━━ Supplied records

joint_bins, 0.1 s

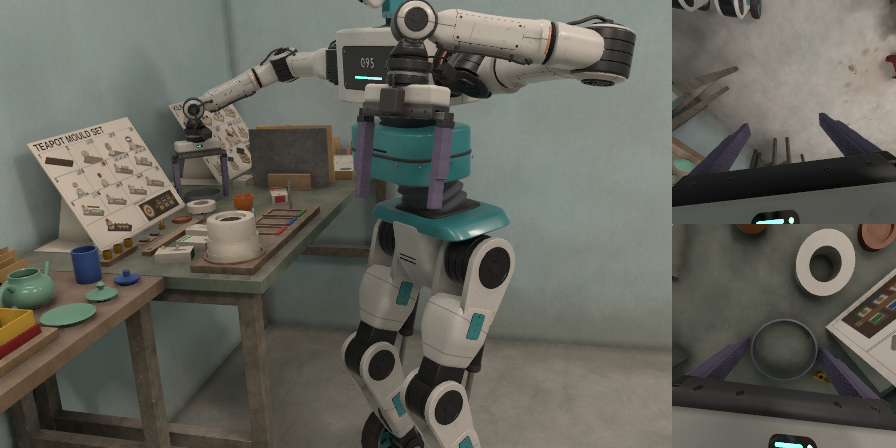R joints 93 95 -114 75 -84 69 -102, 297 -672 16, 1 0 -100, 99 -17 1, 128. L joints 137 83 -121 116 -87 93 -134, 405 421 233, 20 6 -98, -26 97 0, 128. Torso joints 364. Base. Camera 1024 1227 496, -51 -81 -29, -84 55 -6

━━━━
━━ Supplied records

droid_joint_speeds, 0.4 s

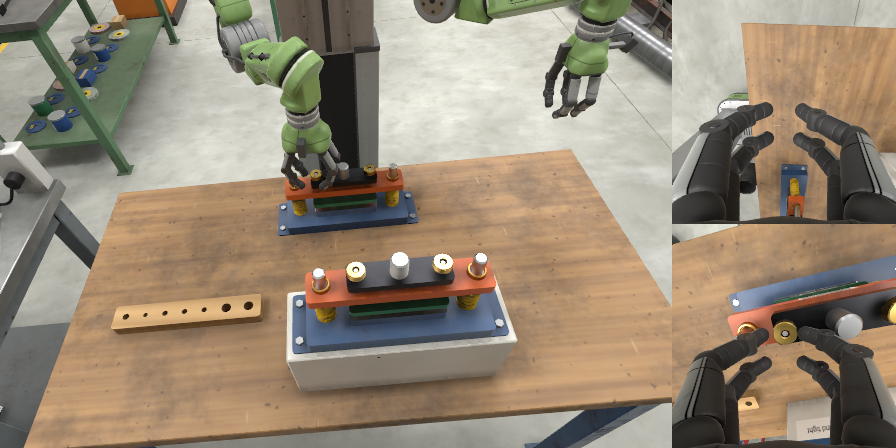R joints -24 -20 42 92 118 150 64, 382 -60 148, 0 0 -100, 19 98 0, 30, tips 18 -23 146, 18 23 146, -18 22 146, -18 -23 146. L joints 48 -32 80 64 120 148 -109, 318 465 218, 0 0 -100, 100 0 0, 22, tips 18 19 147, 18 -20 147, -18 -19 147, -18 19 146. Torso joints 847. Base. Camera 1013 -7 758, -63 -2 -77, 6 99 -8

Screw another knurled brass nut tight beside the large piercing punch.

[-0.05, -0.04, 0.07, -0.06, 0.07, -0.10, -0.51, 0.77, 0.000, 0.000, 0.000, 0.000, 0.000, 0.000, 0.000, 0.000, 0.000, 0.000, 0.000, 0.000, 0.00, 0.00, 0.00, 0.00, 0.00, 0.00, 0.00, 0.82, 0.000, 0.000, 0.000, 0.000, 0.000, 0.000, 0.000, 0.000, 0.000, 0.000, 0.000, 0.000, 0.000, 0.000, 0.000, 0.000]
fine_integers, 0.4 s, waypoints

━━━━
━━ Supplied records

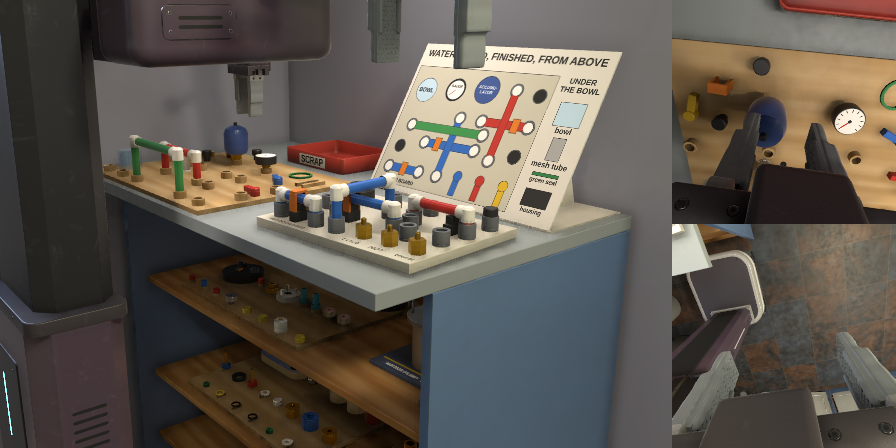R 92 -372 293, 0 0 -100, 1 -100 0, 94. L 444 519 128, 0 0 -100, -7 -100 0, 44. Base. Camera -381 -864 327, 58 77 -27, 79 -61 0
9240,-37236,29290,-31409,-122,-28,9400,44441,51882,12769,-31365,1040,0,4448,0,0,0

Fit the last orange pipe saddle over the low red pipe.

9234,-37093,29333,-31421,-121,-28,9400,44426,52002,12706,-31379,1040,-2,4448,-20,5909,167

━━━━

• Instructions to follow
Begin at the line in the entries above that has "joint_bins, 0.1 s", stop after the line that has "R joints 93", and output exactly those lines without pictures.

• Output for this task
joint_bins, 0.1 s

R joints 93 95 -114 75 -84 69 -102, 297 -672 16, 1 0 -100, 99 -17 1, 128. L joints 137 83 -121 116 -87 93 -134, 405 421 233, 20 6 -98, -26 97 0, 128. Torso joints 364. Base. Camera 1024 1227 496, -51 -81 -29, -84 55 -6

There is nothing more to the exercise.